Friday, July 11, 2014

Changing my Perspective

I've been debating writing this post because it is hard to admit the error of my ways.  However, I realize there may be many others that are in the same boat as I, so I decided this post could help somebody.

A few months back I flew with a captain who drove me crazy!  It wasn't just one thing, but a combination of many things.  Now, I usually pride myself in being able to get along with anybody, so it bugged me that I didn't enjoy flying with this captain.  I tried to get over it, but I couldn't.  I flew with him a few weeks after that, and my experience flying with him again wasn't just annoyance now, I was flustered, angry, and felt totally defeated.  Why did he treat me as if I didn't know what I was doing?  I've been flying this plane for nearly 2 years- I know what I'm doing.  That day, I left work  hoping to never fly with this captain again and was determined to bid avoid him for the rest of my first officer career.

My plan would have worked except I didn't realize he was on my schedule again in just one weeks time, and I didn't realize this until the day before.  Oh man!  I thought of calling in sick, but that felt too dishonest, since I wasn't really sick.  I thought of dropping it, but realized there wasn't  enough reserves to do so.  I was going to be stuck flying it; there was no way out.  So I made a decision- if I was going to have to fly with him, I could love it or hate it; but I get to choose.

I went to work that day trying to think of some great qualities about this captain.  I really had to dig deep, but I was determined to think of something.  I told myself he didn't realize how unpleasant he was to fly with, he was just trying to do his best and always take safety first.

I cannot tell you how much changing my attitude changed my perspective on how I saw this captain.  This, in turn, changed the way the entire day went.  Instead of getting annoyed at him for questioning me on everything, I told myself he just wanted to make it home to his kids each week, which made him overly-cautios.  I began treating him with kindness, and then you know what happened?!?  I began enjoying our time together.  We talked about his career aspirations, his goals, and other things that were important to him.  I began to see him as a person and a great captain.

Later that day we had a 2 hour break inbetween flights.  When I came back out to the airplane, he had done the walk around, received our clearance, and listened to ATIS for me.  He had gone out to the plane earlier than required to get those items done.  Now maybe it wasn't a big deal to him, but it was to me.  All this time I thought he was awful, when really it was me!  My initial perspective on who he was was incorrect.  This captain has quirks just like everybody else, but it was my choice to get annoyed and frustrated with them.  It was also my choice to change my attitude and find the good qualities in this captain.

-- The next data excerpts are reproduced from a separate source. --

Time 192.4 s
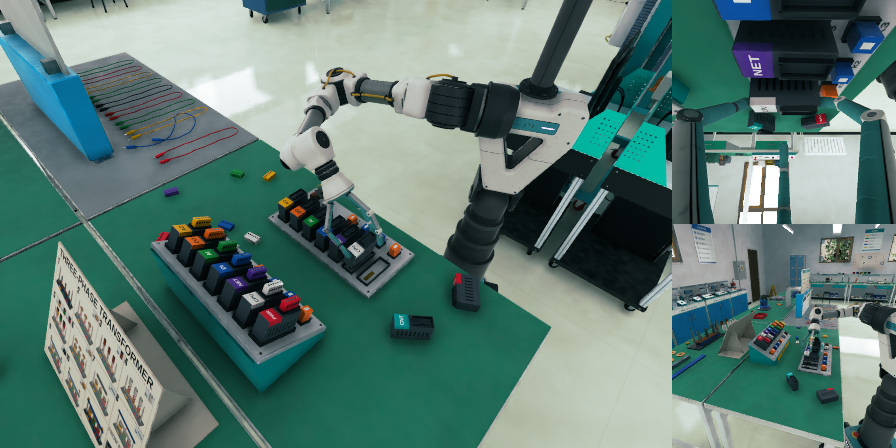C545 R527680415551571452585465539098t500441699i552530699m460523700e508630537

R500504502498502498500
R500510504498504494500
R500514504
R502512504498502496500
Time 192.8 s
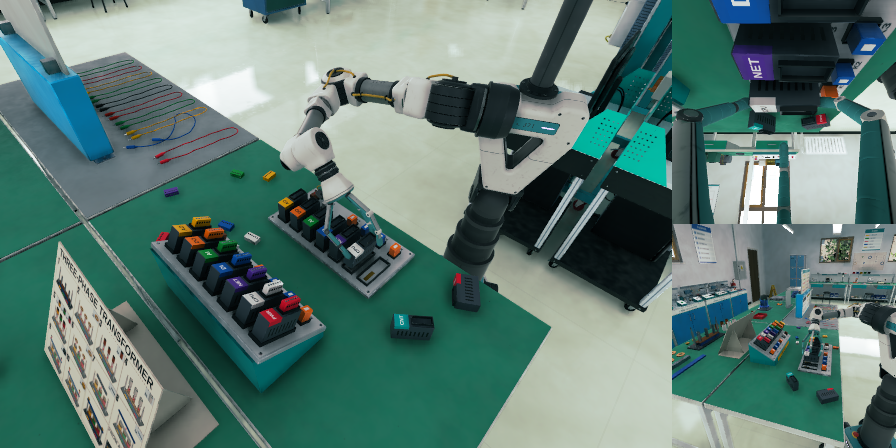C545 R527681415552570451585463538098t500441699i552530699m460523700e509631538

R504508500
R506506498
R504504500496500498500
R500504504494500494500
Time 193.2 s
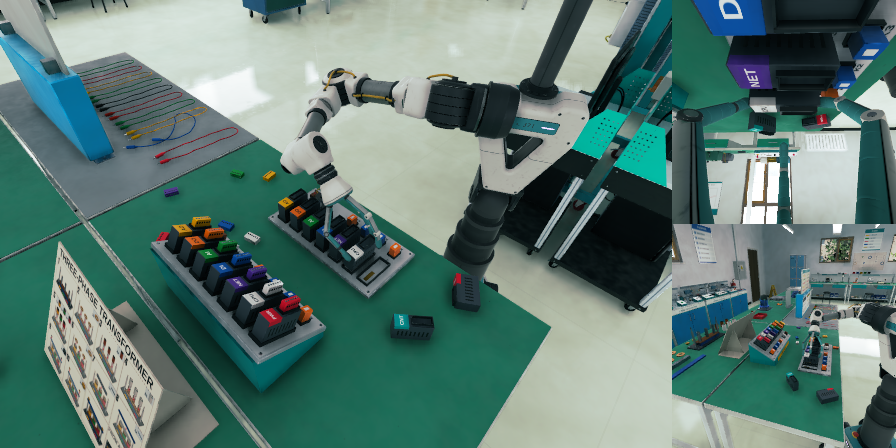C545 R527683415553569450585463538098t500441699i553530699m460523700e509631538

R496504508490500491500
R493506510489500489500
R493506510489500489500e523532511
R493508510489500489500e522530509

Everybody has their own little quirks, and in the aviation industry especially, we have to learn how to deal with everybody's quirks.  As crews, we work in a tight environment where tension can quickly decrease  the safety of a flight.  This is just my opinion, but I think that as first officers we have to learn to be moldable and make every flying experience, no matter the captain, enjoyable.  I'm not saying we have to be fake or pretend to be somebody we aren't, but we have to figure out a way to enjoy the day and keep the flight environment safe.

You see, once I told myself that this captain was a good person, I saw him as a good person.  I still noticed the things that initially annoyed me, but I saw them as him being cautious and safe.  I've flown with him many times since, and each experience is an enjoyable one.  

Can you change your perspective?  Is there somebody you could have a better attitude about?  If there is, resolve today to find their good qualities and make each day enjoyable for you and the rest of the crew.